3 Pieces of Good News for the Skeptic

There is, I believe, a bit of a skeptic in all of us. While it’s more pronounced in some than others, surely there are days for all of us when we wake up and wonder if this is really, truly, absolutely… real. God, Jesus, the cross, His plan and purpose in the world – all of it. Is this really real?

Oh, how fickle is the human heart. From moment to moment, we can move between confidence and doubt, between faith and skepticism. But there is good news for the skeptic, and here are three such pieces of news:

1. The Lord is not turning you away.

Thomas is the classic biblical skeptic. When he heard the stories of Jesus’ resurrection from the dead, his skepticism erupted: “If I don’t see the mark of his nails in His hands, put my finger into the mark of the nails, and put my hand into His side, I will never believe!” (John 20:25).

These are definite words. They’re words of resolution. They’re the words of a true skeptic: “I. Will. NEVER. Believe.” Thomas had made up his mind, and he would not be caught up in the foolishness that was before him. I mean, come on – Jesus? Back from the dead? It was ridiculous after all. And Jesus might have, when He did encounter Thomas, responded with anger. He might have turned him away, but He didn’t:

“Put your finger here and look at my hands. Reach out your hand and put it into my side. Don’t be faithless, but believe.” That’s the first piece of good news for the skeptic – it’s that Jesus is kind. He is generous. And He is welcoming to all kinds of sinners, even the skeptical ones.

2. There is help for you.

There is help for the skeptic. But the help might not be in the place where you think it is. Take, for example, the psalmist in Psalm 73. Here’s how the psalm begins:

God is indeed good to Israel,
to the pure in heart.
But as for me, my feet almost slipped;
my steps nearly went astray.
For I envied the arrogant;
I saw the prosperity of the wicked (Ps. 73:1-3).

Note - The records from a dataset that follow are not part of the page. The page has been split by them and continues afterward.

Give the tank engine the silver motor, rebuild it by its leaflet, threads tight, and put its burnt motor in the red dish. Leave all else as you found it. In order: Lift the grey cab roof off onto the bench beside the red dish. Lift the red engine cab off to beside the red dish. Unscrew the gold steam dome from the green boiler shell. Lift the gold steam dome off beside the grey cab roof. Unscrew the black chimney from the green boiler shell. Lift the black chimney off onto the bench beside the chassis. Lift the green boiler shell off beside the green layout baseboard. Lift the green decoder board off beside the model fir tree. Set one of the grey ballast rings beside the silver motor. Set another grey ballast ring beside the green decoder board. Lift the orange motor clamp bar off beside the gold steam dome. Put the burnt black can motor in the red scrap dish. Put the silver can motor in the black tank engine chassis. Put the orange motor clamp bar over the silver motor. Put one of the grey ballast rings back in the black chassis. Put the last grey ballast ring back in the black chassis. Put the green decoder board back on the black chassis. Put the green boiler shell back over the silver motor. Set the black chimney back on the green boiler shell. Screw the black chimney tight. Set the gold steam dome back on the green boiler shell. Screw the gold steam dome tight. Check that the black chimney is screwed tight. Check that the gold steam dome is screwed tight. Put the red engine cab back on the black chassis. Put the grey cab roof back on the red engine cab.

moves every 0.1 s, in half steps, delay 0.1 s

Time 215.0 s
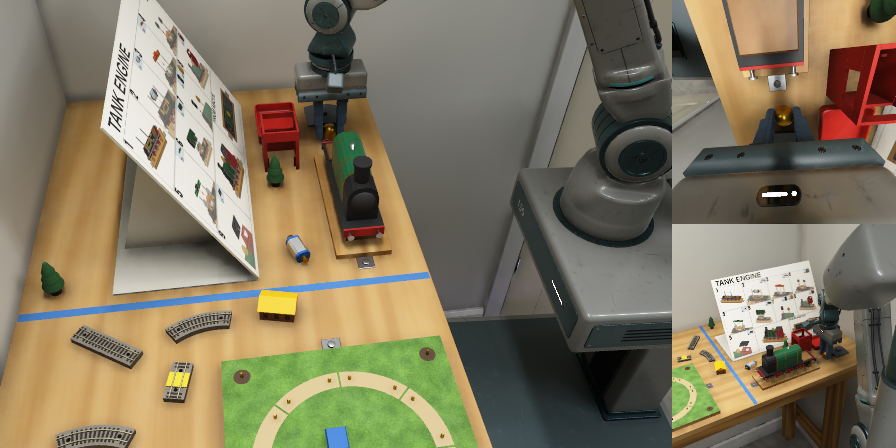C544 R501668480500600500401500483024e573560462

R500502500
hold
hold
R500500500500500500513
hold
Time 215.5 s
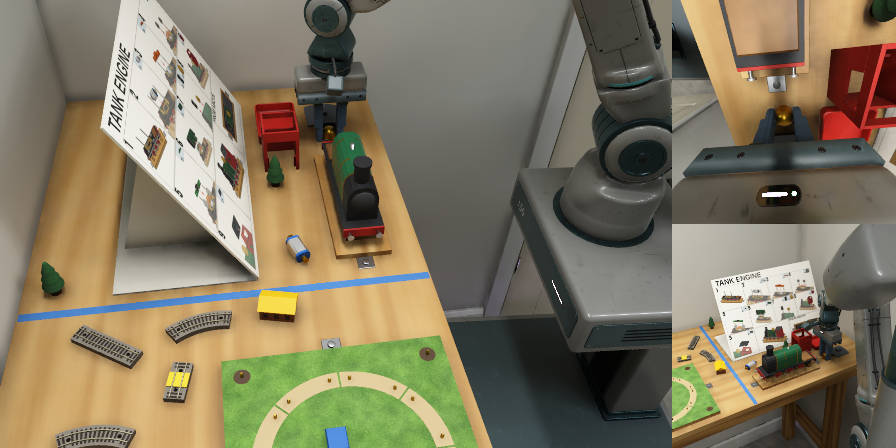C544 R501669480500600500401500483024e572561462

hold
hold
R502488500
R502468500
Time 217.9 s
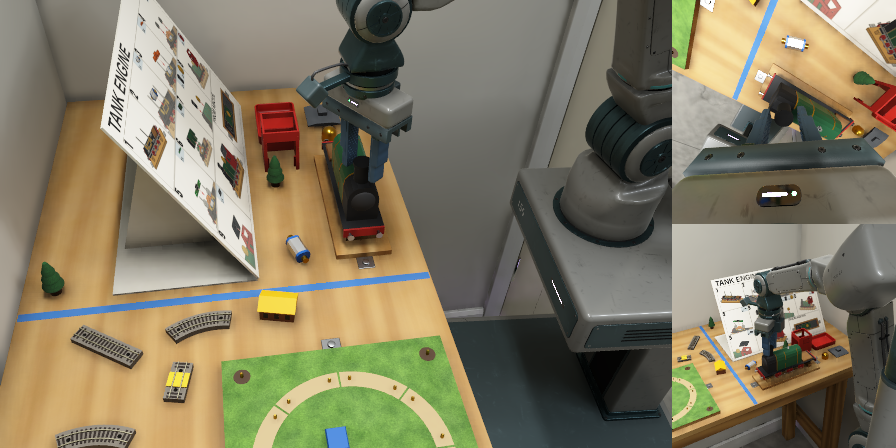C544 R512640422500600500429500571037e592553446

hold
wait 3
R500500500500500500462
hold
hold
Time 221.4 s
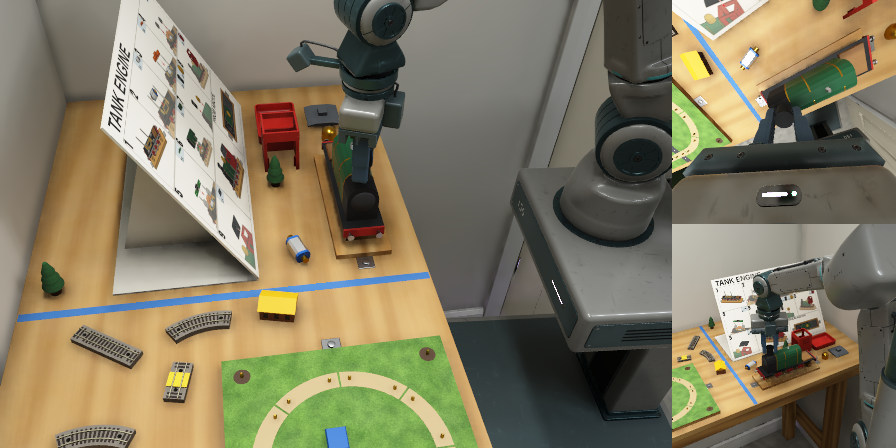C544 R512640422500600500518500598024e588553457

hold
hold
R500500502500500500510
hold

Here is the skepticism. He wanted to believe that God is good those who are pure in heart, but his foot was slipping. His confidence was waning. He looked around and saw the wicked prospering, growing in wealth, power, and influence, and those who were trying to follow God and His ways were not. His skepticism grew as he observed what seemed to be inequitable treatment of the people in the world. And yet there was help:

When I tried to understand all this,
it seemed hopeless
until I entered God’s sanctuary (Ps. 73:16-17).

There was help for this skeptic, and the help was found in the presence of God, and with the people of God. Help came, in other words, because the skeptic kept showing up. He kept pressing in. And the community of faith can have the same effect for us when skepticism starts to rise within us. For it’s in the sanctuary of God, among the people of God, that we are reminded and emboldened. This is where our help can come from.

3. There is real proof waiting for you.

What does the skeptic really want? I suppose the true skeptic – one that is genuinely seeking with an open heart – wants some kind of proof. Now while we might respond to this statement by saying that proof eliminates the need for faith, let’s pause and remember that there is actual, real proof waiting for the skeptic. And this is good news.

God has not left His love in doubt. He has not simply claimed to love us, but has instead validated that love. But the validation for His love is not in our circumstances; it’s not in our income statements; it’s not in our physical health. The proof of God’s love is found at the cross:

For while we were still helpless, at the right time, Christ died for the ungodly. For rarely will someone die for a just person—though for a good person perhaps someone might even dare to die. But God proves his own love for us in that while we were still sinners, Christ died for us (Rom. 5:6-8).

Proof, for the skeptic, lies at the same place as it does for those of us who find it easier to believe. That proof is found at the cross.

Yes, there is good news for the skeptic, and that good news is found at the same place as good news for anyone else. It’s found at Calvary, if we are willing to look for it there.